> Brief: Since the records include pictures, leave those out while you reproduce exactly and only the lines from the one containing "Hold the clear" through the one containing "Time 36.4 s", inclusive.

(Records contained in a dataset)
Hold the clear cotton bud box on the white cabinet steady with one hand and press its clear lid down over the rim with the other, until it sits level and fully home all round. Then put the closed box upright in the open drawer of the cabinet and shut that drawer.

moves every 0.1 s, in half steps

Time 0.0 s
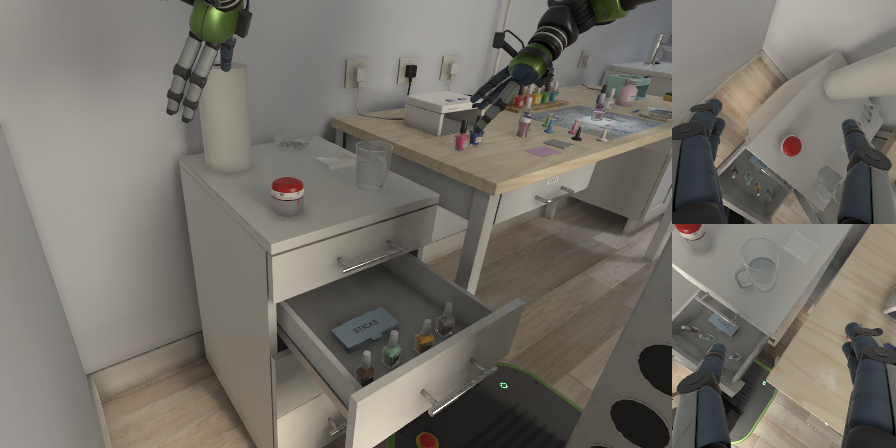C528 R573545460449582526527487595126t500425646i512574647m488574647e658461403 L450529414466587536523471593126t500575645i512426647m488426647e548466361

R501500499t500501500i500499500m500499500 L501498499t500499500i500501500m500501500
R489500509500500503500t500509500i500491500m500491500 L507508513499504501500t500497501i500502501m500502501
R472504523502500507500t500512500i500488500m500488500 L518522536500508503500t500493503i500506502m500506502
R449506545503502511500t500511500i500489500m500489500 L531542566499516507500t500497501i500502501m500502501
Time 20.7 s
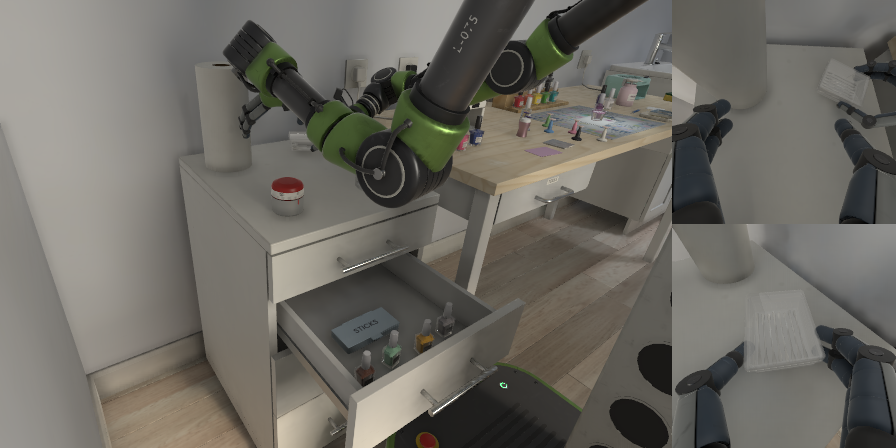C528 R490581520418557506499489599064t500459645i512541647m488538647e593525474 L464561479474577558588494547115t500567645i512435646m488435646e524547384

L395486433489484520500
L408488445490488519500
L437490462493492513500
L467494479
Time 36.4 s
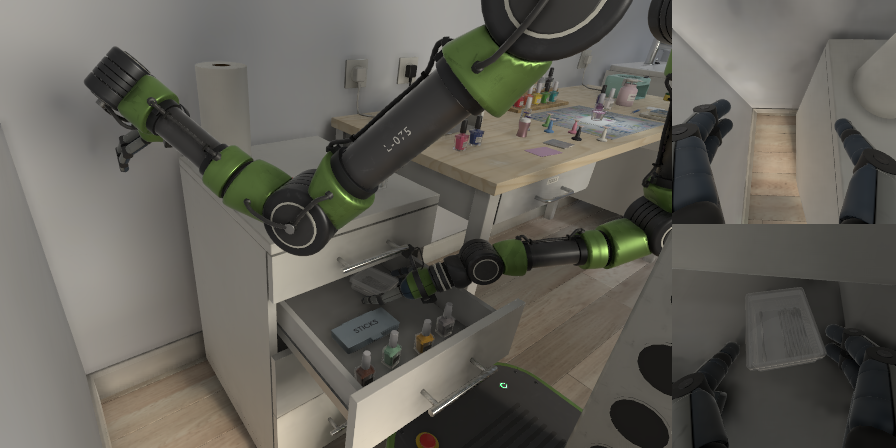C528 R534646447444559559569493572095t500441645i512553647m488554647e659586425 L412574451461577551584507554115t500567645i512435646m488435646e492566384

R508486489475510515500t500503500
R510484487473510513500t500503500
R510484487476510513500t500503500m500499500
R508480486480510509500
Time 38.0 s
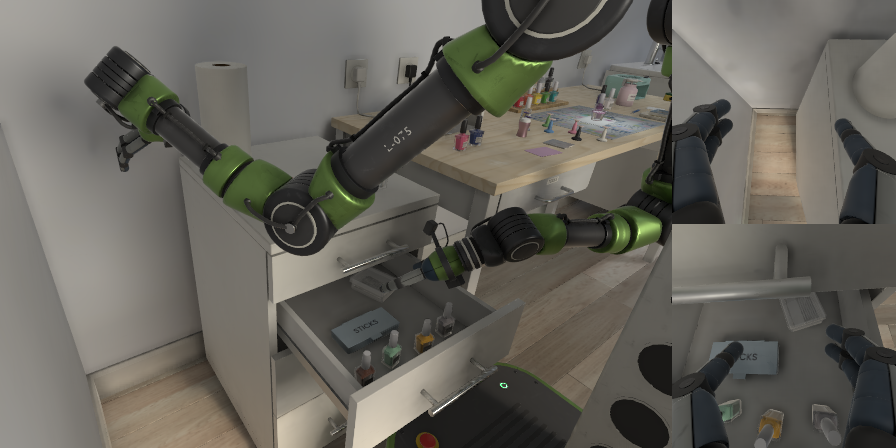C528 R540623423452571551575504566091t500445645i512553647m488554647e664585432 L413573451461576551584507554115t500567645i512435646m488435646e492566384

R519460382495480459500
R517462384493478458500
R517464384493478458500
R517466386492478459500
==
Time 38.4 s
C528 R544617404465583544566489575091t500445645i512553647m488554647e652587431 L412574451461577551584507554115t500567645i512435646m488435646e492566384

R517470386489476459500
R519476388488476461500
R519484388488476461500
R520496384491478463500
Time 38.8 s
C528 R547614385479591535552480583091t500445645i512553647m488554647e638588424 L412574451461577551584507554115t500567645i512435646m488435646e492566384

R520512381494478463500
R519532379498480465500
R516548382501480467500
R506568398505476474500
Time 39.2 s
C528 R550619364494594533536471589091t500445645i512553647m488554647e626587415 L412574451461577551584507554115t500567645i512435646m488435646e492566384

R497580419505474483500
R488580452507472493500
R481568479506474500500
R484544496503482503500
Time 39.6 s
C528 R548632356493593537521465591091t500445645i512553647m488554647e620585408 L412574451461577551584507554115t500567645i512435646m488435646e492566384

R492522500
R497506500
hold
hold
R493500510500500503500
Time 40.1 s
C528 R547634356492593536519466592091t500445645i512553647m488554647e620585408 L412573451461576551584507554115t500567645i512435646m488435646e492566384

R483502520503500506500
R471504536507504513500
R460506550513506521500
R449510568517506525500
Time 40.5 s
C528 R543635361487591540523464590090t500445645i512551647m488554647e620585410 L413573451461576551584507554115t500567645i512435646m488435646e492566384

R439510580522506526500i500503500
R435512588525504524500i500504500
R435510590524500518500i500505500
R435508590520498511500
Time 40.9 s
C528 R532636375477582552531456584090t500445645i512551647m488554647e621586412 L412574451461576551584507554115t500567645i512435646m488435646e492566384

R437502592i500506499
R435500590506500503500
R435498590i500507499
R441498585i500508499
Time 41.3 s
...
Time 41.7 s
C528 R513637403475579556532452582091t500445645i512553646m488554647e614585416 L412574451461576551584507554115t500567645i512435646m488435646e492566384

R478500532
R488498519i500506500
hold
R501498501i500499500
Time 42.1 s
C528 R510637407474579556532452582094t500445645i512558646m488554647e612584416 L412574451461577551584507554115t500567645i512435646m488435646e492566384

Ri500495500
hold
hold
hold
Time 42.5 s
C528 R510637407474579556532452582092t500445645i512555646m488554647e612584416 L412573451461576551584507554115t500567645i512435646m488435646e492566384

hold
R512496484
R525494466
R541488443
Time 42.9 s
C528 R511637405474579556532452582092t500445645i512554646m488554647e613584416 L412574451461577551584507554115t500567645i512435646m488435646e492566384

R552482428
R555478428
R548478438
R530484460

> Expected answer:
Hold the clear cotton bud box on the white cabinet steady with one hand and press its clear lid down over the rim with the other, until it sits level and fully home all round. Then put the closed box upright in the open drawer of the cabinet and shut that drawer.

moves every 0.1 s, in half steps

Time 0.0 s
C528 R573545460449582526527487595126t500425646i512574647m488574647e658461403 L450529414466587536523471593126t500575645i512426647m488426647e548466361

R501500499t500501500i500499500m500499500 L501498499t500499500i500501500m500501500
R489500509500500503500t500509500i500491500m500491500 L507508513499504501500t500497501i500502501m500502501
R472504523502500507500t500512500i500488500m500488500 L518522536500508503500t500493503i500506502m500506502
R449506545503502511500t500511500i500489500m500489500 L531542566499516507500t500497501i500502501m500502501
Time 20.7 s
C528 R490581520418557506499489599064t500459645i512541647m488538647e593525474 L464561479474577558588494547115t500567645i512435646m488435646e524547384

L395486433489484520500
L408488445490488519500
L437490462493492513500
L467494479
Time 36.4 s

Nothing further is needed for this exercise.